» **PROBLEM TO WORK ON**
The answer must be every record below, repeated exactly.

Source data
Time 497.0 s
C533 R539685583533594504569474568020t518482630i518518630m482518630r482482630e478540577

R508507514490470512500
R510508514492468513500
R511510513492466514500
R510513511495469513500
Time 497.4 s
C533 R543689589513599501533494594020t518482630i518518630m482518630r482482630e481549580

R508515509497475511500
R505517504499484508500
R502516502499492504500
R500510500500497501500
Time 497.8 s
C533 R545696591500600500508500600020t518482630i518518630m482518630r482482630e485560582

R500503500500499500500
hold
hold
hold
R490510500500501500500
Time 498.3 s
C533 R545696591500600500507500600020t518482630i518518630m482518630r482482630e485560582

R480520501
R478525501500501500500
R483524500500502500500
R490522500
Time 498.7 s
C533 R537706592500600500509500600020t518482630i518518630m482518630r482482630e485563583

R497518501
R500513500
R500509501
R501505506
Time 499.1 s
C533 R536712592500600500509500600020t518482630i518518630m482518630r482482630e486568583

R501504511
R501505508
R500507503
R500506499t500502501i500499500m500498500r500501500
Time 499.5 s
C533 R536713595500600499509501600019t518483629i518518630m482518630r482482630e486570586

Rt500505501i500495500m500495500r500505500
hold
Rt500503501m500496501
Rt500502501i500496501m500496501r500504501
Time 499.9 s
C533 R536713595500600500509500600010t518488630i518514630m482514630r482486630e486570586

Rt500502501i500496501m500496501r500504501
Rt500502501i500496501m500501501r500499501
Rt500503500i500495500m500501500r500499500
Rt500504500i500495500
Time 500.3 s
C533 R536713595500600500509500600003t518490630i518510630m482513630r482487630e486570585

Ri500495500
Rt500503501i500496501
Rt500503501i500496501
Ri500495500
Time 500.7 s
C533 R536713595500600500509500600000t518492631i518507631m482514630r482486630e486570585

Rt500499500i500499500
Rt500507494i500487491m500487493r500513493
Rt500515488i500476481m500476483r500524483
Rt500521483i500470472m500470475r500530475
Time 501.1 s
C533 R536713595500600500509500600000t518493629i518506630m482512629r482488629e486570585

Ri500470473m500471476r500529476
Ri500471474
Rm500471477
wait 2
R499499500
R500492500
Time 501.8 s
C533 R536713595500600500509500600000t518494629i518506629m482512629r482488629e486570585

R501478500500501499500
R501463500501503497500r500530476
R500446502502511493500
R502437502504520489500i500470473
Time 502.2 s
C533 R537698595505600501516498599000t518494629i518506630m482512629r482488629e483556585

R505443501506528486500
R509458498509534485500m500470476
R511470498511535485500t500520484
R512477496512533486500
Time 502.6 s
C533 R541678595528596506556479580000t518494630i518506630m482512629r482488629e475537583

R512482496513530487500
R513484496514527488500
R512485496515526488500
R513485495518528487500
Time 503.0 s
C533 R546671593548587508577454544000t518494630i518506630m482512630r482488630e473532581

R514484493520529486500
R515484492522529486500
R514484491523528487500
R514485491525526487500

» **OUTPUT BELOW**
Time 497.0 s
C533 R539685583533594504569474568020t518482630i518518630m482518630r482482630e478540577

R508507514490470512500
R510508514492468513500
R511510513492466514500
R510513511495469513500
Time 497.4 s
C533 R543689589513599501533494594020t518482630i518518630m482518630r482482630e481549580

R508515509497475511500
R505517504499484508500
R502516502499492504500
R500510500500497501500
Time 497.8 s
C533 R545696591500600500508500600020t518482630i518518630m482518630r482482630e485560582

R500503500500499500500
hold
hold
hold
R490510500500501500500
Time 498.3 s
C533 R545696591500600500507500600020t518482630i518518630m482518630r482482630e485560582

R480520501
R478525501500501500500
R483524500500502500500
R490522500
Time 498.7 s
C533 R537706592500600500509500600020t518482630i518518630m482518630r482482630e485563583

R497518501
R500513500
R500509501
R501505506
Time 499.1 s
C533 R536712592500600500509500600020t518482630i518518630m482518630r482482630e486568583

R501504511
R501505508
R500507503
R500506499t500502501i500499500m500498500r500501500
Time 499.5 s
C533 R536713595500600499509501600019t518483629i518518630m482518630r482482630e486570586

Rt500505501i500495500m500495500r500505500
hold
Rt500503501m500496501
Rt500502501i500496501m500496501r500504501
Time 499.9 s
C533 R536713595500600500509500600010t518488630i518514630m482514630r482486630e486570586

Rt500502501i500496501m500496501r500504501
Rt500502501i500496501m500501501r500499501
Rt500503500i500495500m500501500r500499500
Rt500504500i500495500
Time 500.3 s
C533 R536713595500600500509500600003t518490630i518510630m482513630r482487630e486570585

Ri500495500
Rt500503501i500496501
Rt500503501i500496501
Ri500495500
Time 500.7 s
C533 R536713595500600500509500600000t518492631i518507631m482514630r482486630e486570585

Rt500499500i500499500
Rt500507494i500487491m500487493r500513493
Rt500515488i500476481m500476483r500524483
Rt500521483i500470472m500470475r500530475
Time 501.1 s
C533 R536713595500600500509500600000t518493629i518506630m482512629r482488629e486570585

Ri500470473m500471476r500529476
Ri500471474
Rm500471477
wait 2
R499499500
R500492500
Time 501.8 s
C533 R536713595500600500509500600000t518494629i518506629m482512629r482488629e486570585

R501478500500501499500
R501463500501503497500r500530476
R500446502502511493500
R502437502504520489500i500470473
Time 502.2 s
C533 R537698595505600501516498599000t518494629i518506630m482512629r482488629e483556585

R505443501506528486500
R509458498509534485500m500470476
R511470498511535485500t500520484
R512477496512533486500
Time 502.6 s
C533 R541678595528596506556479580000t518494630i518506630m482512629r482488629e475537583

R512482496513530487500
R513484496514527488500
R512485496515526488500
R513485495518528487500
Time 503.0 s
C533 R546671593548587508577454544000t518494630i518506630m482512630r482488630e473532581

R514484493520529486500
R515484492522529486500
R514484491523528487500
R514485491525526487500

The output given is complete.